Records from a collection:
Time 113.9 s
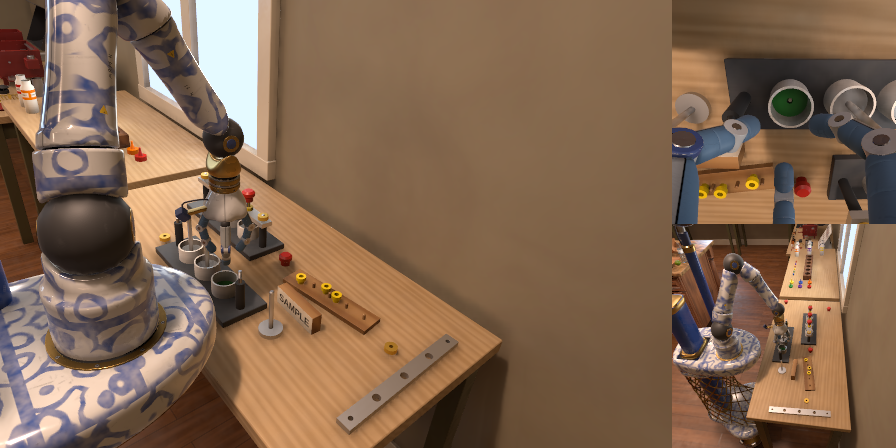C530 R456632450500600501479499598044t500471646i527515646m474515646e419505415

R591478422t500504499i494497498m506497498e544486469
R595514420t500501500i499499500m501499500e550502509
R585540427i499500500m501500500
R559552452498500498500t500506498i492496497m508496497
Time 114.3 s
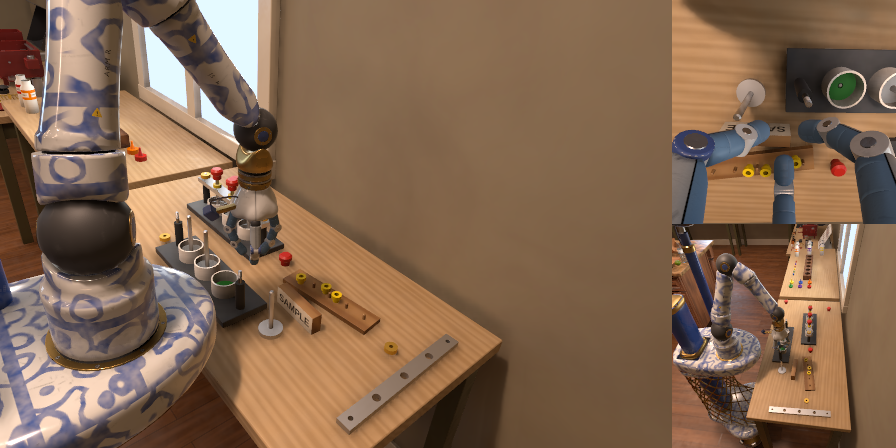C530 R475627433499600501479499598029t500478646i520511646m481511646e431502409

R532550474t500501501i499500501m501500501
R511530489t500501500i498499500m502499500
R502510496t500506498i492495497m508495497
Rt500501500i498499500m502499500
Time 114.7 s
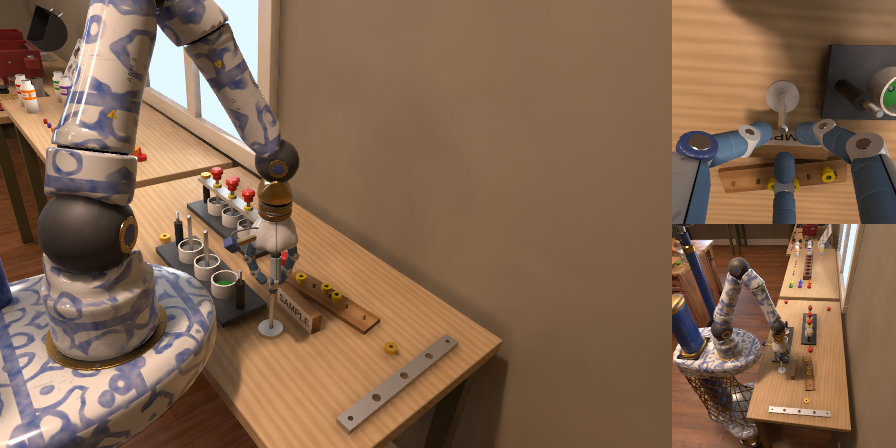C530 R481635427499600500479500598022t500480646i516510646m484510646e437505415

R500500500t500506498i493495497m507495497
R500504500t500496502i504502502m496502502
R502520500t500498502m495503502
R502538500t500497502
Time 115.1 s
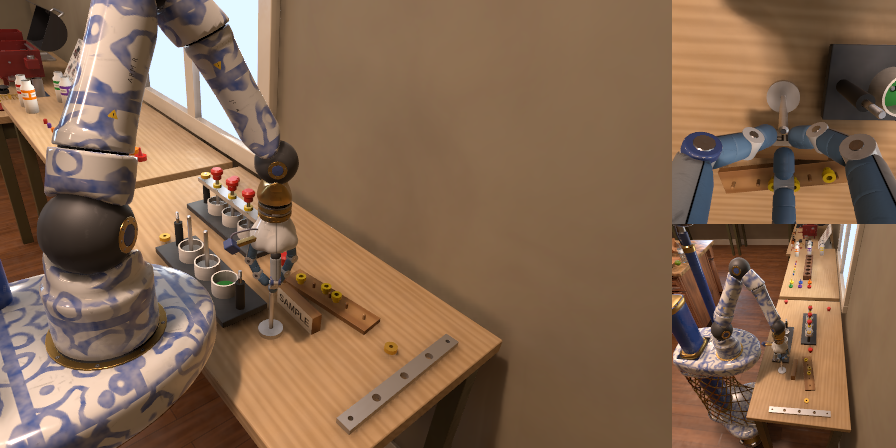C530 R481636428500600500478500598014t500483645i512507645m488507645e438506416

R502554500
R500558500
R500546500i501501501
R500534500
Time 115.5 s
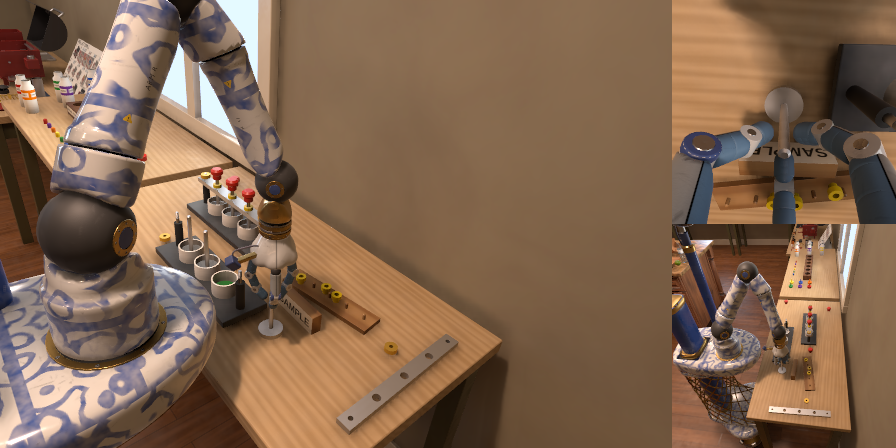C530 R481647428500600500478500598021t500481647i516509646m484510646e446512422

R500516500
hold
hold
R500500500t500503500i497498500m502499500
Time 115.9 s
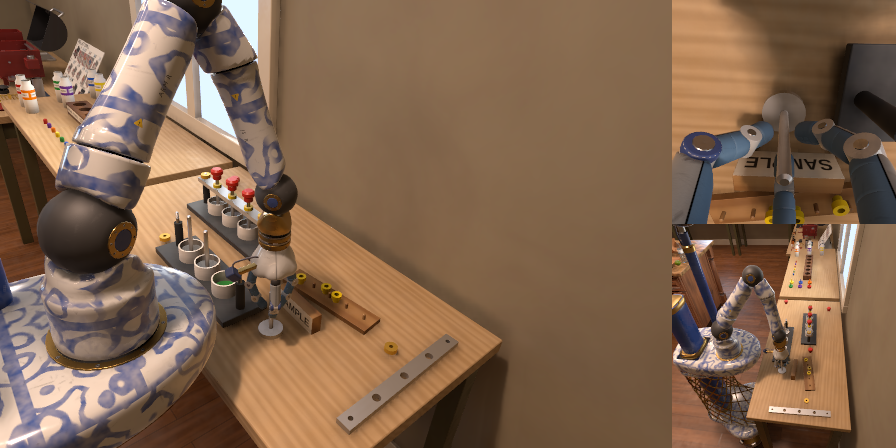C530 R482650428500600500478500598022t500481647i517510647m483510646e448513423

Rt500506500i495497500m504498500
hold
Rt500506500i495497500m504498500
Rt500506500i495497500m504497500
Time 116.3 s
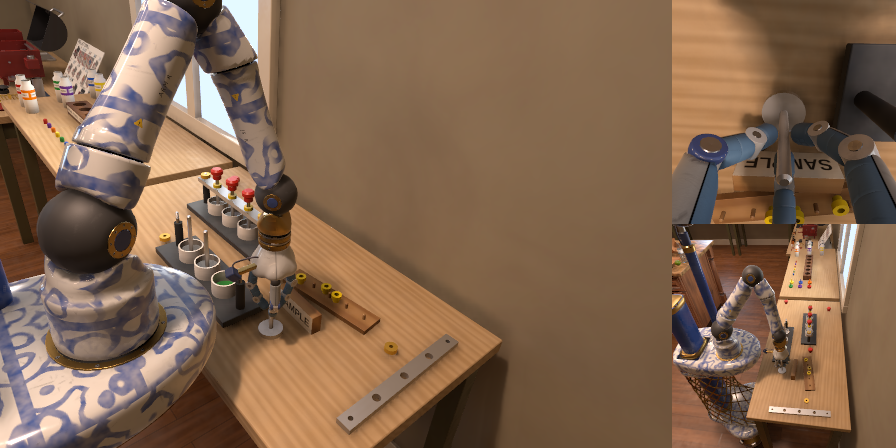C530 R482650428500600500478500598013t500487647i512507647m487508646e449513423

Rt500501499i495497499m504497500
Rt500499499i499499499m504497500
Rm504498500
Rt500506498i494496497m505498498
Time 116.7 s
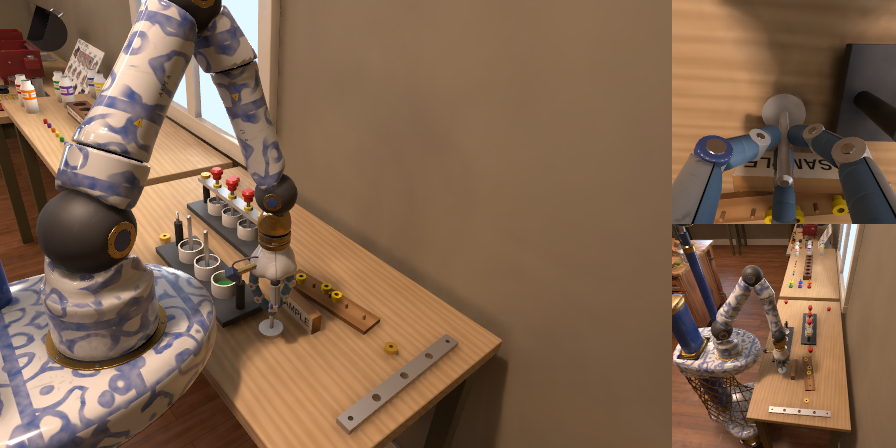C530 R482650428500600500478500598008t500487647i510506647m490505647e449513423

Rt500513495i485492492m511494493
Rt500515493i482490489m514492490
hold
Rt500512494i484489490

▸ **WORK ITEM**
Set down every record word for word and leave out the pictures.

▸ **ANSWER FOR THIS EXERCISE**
Time 113.9 s
C530 R456632450500600501479499598044t500471646i527515646m474515646e419505415

R591478422t500504499i494497498m506497498e544486469
R595514420t500501500i499499500m501499500e550502509
R585540427i499500500m501500500
R559552452498500498500t500506498i492496497m508496497
Time 114.3 s
C530 R475627433499600501479499598029t500478646i520511646m481511646e431502409

R532550474t500501501i499500501m501500501
R511530489t500501500i498499500m502499500
R502510496t500506498i492495497m508495497
Rt500501500i498499500m502499500
Time 114.7 s
C530 R481635427499600500479500598022t500480646i516510646m484510646e437505415

R500500500t500506498i493495497m507495497
R500504500t500496502i504502502m496502502
R502520500t500498502m495503502
R502538500t500497502
Time 115.1 s
C530 R481636428500600500478500598014t500483645i512507645m488507645e438506416

R502554500
R500558500
R500546500i501501501
R500534500
Time 115.5 s
C530 R481647428500600500478500598021t500481647i516509646m484510646e446512422

R500516500
hold
hold
R500500500t500503500i497498500m502499500
Time 115.9 s
C530 R482650428500600500478500598022t500481647i517510647m483510646e448513423

Rt500506500i495497500m504498500
hold
Rt500506500i495497500m504498500
Rt500506500i495497500m504497500
Time 116.3 s
C530 R482650428500600500478500598013t500487647i512507647m487508646e449513423

Rt500501499i495497499m504497500
Rt500499499i499499499m504497500
Rm504498500
Rt500506498i494496497m505498498
Time 116.7 s
C530 R482650428500600500478500598008t500487647i510506647m490505647e449513423

Rt500513495i485492492m511494493
Rt500515493i482490489m514492490
hold
Rt500512494i484489490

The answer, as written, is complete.